Root cause: Two race conditions in the test design:
1. Rapid successive `push_to_hub` calls don't wait for Hub's LFS object
   propagation between pushes
2. Second test scenario reused the same repo name, creating a race between
   repo deletion and recreation

Fix:
- Add `_wait_for_repo_ready()` helper that ensures Hub repository is in a
  consistent state before subsequent operations
- Use unique repo name (`ds_name_2`) for second scenario to eliminate the
  delete/create race entirely

Tested: All 4 integration test variants now pass consistently (ubuntu/windows,
deps-latest/deps-minimum).
diff --git a/tests/test_upstream_hub.py b/tests/test_upstream_hub.py
@@ -267,6 +267,34 @@ def test_push_dataset_dict_to_hub_with_multiple_commits(self, temporary_repo):
             num_commits_after_push = len(self._api.list_repo_commits(ds_name, repo_type="dataset", token=self._token))
             assert num_commits_after_push - num_commits_before_push > 1
 
+    def _wait_for_repo_ready(self, repo_id, max_wait=30):
+        """Wait for repository to be in a consistent state after push operations.
+
+        This helper addresses race conditions where rapid successive push_to_hub calls
+        don't wait for Hub's LFS object propagation between pushes, causing errors like:
+        "LFS pointer pointed to a file that does not exist"
+
+        Args:
+            repo_id: The repository ID to check.
+            max_wait: Maximum time in seconds to wait for repository readiness.
+
+        Raises:
+            TimeoutError: If repository is not ready within max_wait seconds.
+        """
+        from huggingface_hub.errors import HfHubHTTPError
+
+        start_time = time.monotonic()
+        while (time.monotonic() - start_time) < max_wait:
+            try:
+                # Verify we can list files (repo is consistent)
+                self._api.list_repo_files(repo_id, repo_type="dataset", token=self._token)
+                # Small delay to ensure LFS objects are fully propagated
+                time.sleep(1)
+                return
+            except HfHubHTTPError:
+                time.sleep(1)
+        raise TimeoutError(f"Repository {repo_id} not ready after {max_wait}s")
+
     def test_push_dataset_dict_to_hub_overwrite_files(self, temporary_repo):
         ds = Dataset.from_dict({"x": list(range(1000)), "y": list(range(1000))})
         ds2 = Dataset.from_dict({"x": list(range(100)), "y": list(range(100))})

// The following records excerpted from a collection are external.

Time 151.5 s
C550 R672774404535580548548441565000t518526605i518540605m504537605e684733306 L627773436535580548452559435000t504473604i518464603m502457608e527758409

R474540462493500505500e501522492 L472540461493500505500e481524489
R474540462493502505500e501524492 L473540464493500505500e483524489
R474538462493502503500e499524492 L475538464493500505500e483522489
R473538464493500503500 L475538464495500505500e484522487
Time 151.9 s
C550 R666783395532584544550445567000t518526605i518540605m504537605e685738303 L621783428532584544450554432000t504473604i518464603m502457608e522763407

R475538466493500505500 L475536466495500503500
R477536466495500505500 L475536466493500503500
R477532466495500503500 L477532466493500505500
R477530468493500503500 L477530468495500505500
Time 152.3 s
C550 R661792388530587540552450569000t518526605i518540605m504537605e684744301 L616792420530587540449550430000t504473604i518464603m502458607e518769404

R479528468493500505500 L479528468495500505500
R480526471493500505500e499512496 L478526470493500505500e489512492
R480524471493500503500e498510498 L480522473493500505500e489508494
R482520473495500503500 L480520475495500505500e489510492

@@ -278,6 +306,9 @@ def test_push_dataset_dict_to_hub_overwrite_files(self, temporary_repo):
         with temporary_repo() as ds_name:
             local_ds.push_to_hub(ds_name, token=self._token)
 
+            # Wait for Hub to fully process the first push
+            self._wait_for_repo_ready(ds_name)
+
             with tempfile.TemporaryDirectory() as tmp:
                 # Add a file starting with "data" to ensure it doesn't get deleted.
                 path = Path(tmp) / "datafile.txt"

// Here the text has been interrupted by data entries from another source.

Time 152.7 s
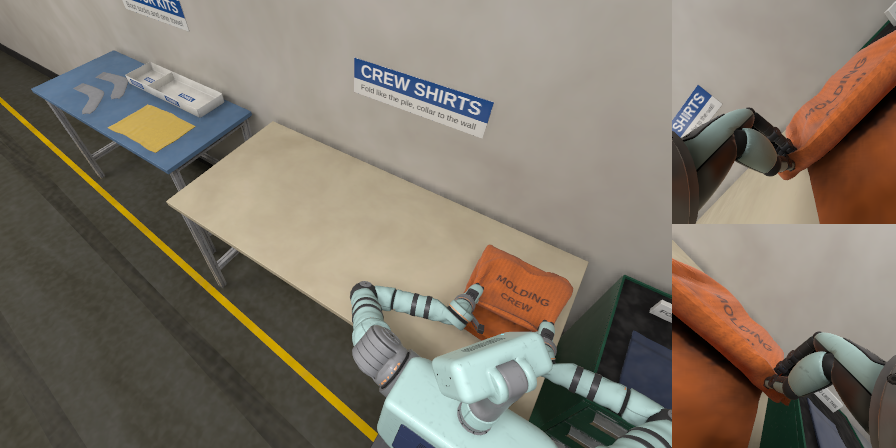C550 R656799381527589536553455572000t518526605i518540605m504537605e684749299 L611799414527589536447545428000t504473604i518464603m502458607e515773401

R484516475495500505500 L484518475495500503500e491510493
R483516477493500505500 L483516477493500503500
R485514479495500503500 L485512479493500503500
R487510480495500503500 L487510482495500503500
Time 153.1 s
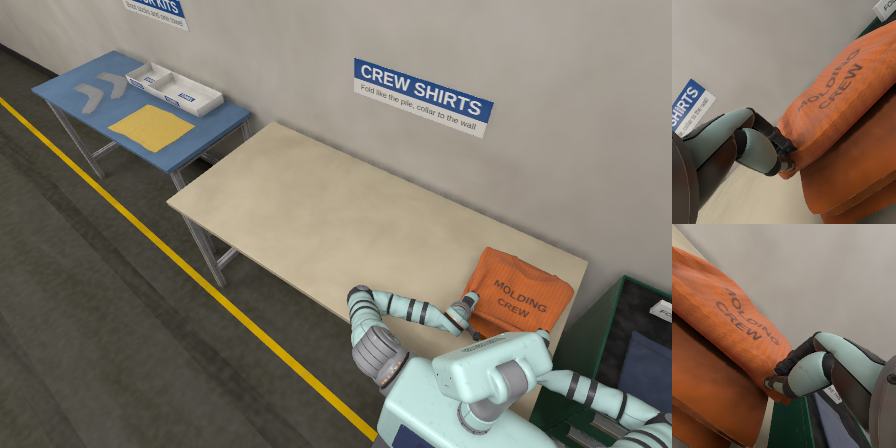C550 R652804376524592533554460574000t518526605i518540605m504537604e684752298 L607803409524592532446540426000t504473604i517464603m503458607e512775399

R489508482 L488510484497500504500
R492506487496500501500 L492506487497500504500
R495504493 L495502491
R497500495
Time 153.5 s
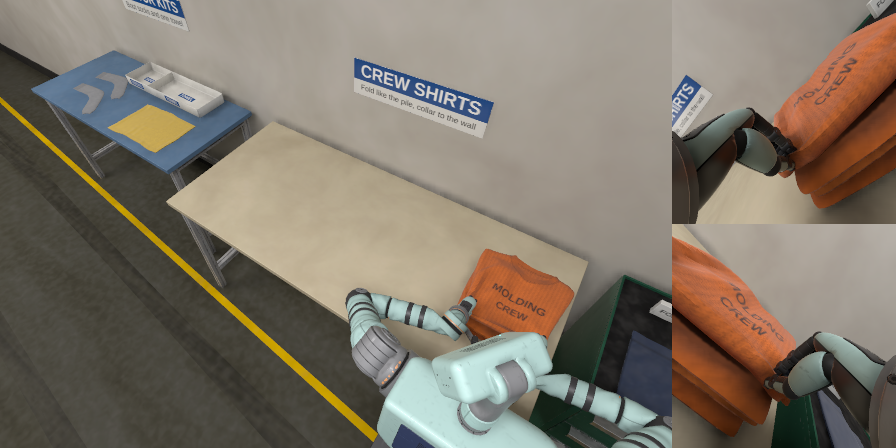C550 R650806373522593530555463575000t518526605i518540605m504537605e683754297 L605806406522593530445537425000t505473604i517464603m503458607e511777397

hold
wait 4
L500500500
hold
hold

@@ -292,6 +323,9 @@ def test_push_dataset_dict_to_hub_overwrite_files(self, temporary_repo):
                     token=self._token,
                 )
 
+            # Wait again before second push
+            self._wait_for_repo_ready(ds_name)
+
             local_ds.push_to_hub(ds_name, token=self._token, max_shard_size=500 << 5)
 
             # Ensure that there are two files on the repository that have the correct name
@@ -320,8 +354,11 @@ def test_push_dataset_dict_to_hub_overwrite_files(self, temporary_repo):
 
         # Push to hub two times, but the second time with fewer files.
         # Verify that the new files contain the correct dataset and that non-necessary files have been deleted.
-        with temporary_repo(ds_name):
-            local_ds.push_to_hub(ds_name, token=self._token, max_shard_size=500 << 5)
+        with temporary_repo() as ds_name_2:
+            local_ds.push_to_hub(ds_name_2, token=self._token, max_shard_size=500 << 5)
+
+            # Wait for Hub to fully process the first push
+            self._wait_for_repo_ready(ds_name_2)
 
             with tempfile.TemporaryDirectory() as tmp:
                 # Add a file starting with "data" to ensure it doesn't get deleted.
@@ -332,15 +369,18 @@ def test_push_dataset_dict_to_hub_overwrite_files(self, temporary_repo):
                 self._api.upload_file(
                     path_or_fileobj=str(path),
                     path_in_repo="datafile.txt",
-                    repo_id=ds_name,
+                    repo_id=ds_name_2,
                     repo_type="dataset",
                     token=self._token,
                 )
 
-            local_ds.push_to_hub(ds_name, token=self._token)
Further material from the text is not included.